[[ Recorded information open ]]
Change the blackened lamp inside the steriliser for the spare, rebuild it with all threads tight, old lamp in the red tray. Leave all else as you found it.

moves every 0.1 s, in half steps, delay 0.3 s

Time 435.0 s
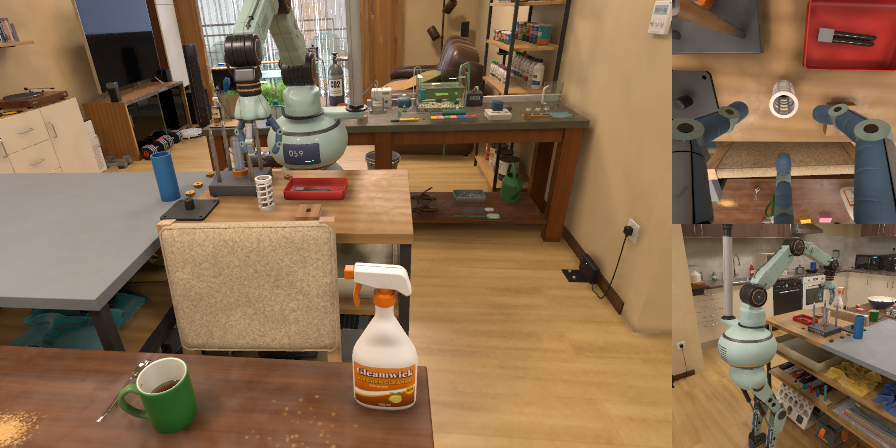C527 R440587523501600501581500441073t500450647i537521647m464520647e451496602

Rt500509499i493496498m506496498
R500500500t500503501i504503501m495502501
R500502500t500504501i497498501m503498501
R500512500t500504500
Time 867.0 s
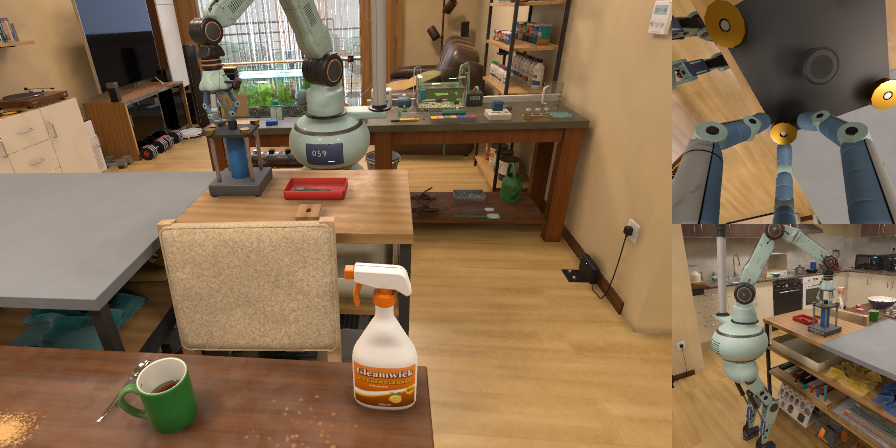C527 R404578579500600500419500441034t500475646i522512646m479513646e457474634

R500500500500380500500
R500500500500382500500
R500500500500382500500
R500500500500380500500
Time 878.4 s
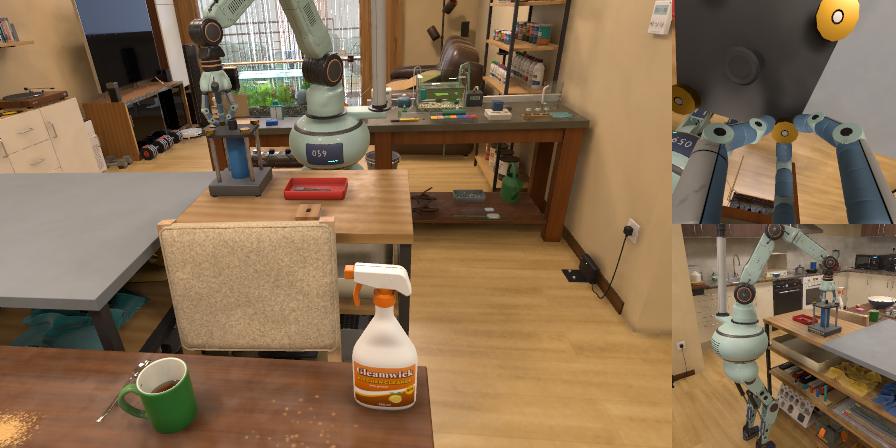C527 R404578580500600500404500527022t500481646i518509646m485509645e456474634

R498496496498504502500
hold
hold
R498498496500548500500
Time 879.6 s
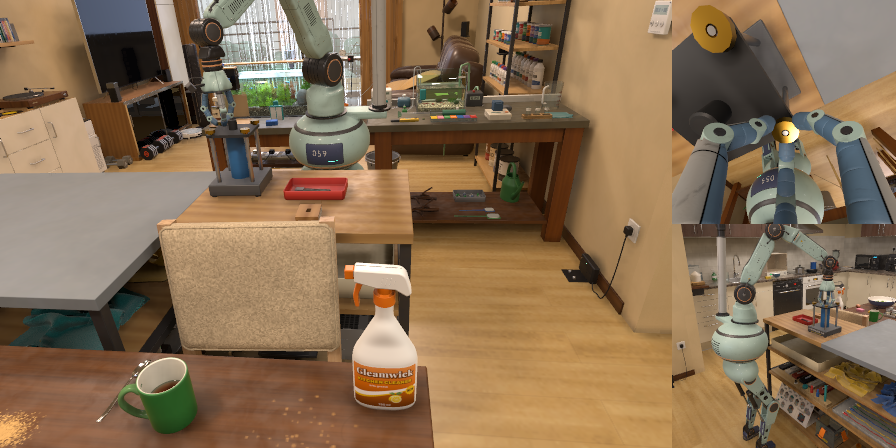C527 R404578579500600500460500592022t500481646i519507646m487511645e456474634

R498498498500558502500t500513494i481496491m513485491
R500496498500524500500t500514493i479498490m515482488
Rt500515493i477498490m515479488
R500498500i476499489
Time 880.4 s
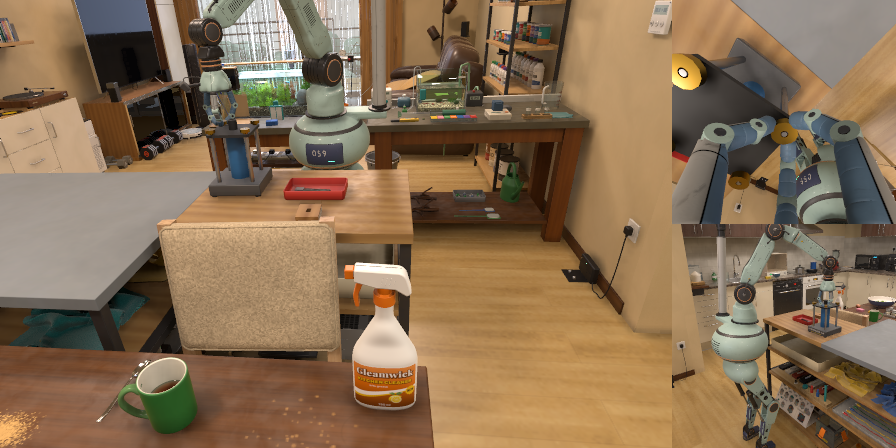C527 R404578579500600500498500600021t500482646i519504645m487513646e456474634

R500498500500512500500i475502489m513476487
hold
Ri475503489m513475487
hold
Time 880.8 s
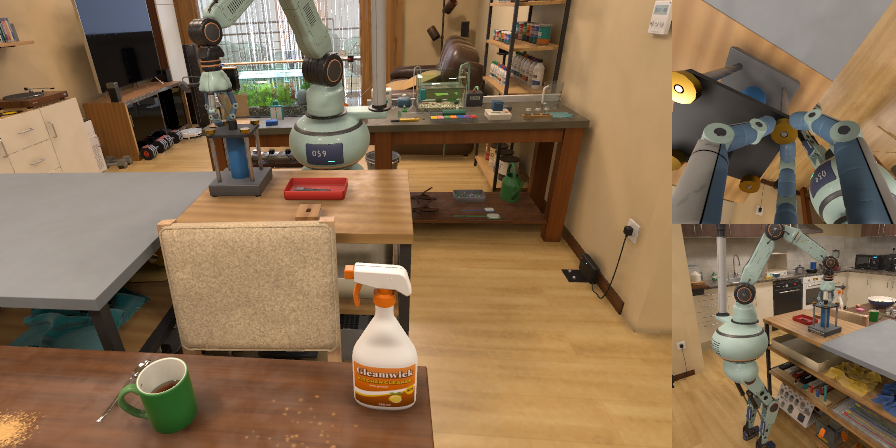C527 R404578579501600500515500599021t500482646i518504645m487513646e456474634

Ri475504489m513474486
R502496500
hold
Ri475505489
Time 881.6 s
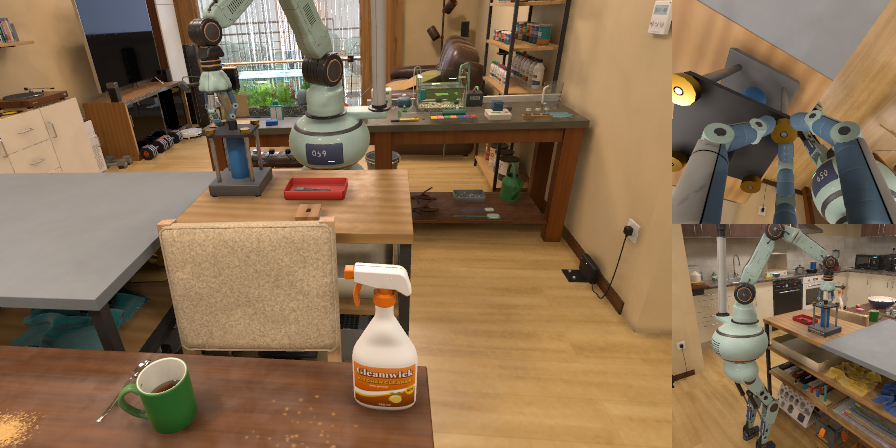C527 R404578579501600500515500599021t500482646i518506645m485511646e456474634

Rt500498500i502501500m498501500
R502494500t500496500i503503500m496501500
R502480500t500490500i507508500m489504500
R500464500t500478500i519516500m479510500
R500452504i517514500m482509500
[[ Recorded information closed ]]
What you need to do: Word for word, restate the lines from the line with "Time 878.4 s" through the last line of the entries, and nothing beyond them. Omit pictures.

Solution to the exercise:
Time 878.4 s
C527 R404578580500600500404500527022t500481646i518509646m485509645e456474634

R498496496498504502500
hold
hold
R498498496500548500500
Time 879.6 s
C527 R404578579500600500460500592022t500481646i519507646m487511645e456474634

R498498498500558502500t500513494i481496491m513485491
R500496498500524500500t500514493i479498490m515482488
Rt500515493i477498490m515479488
R500498500i476499489
Time 880.4 s
C527 R404578579500600500498500600021t500482646i519504645m487513646e456474634

R500498500500512500500i475502489m513476487
hold
Ri475503489m513475487
hold
Time 880.8 s
C527 R404578579501600500515500599021t500482646i518504645m487513646e456474634

Ri475504489m513474486
R502496500
hold
Ri475505489
Time 881.6 s
C527 R404578579501600500515500599021t500482646i518506645m485511646e456474634

Rt500498500i502501500m498501500
R502494500t500496500i503503500m496501500
R502480500t500490500i507508500m489504500
R500464500t500478500i519516500m479510500
R500452504i517514500m482509500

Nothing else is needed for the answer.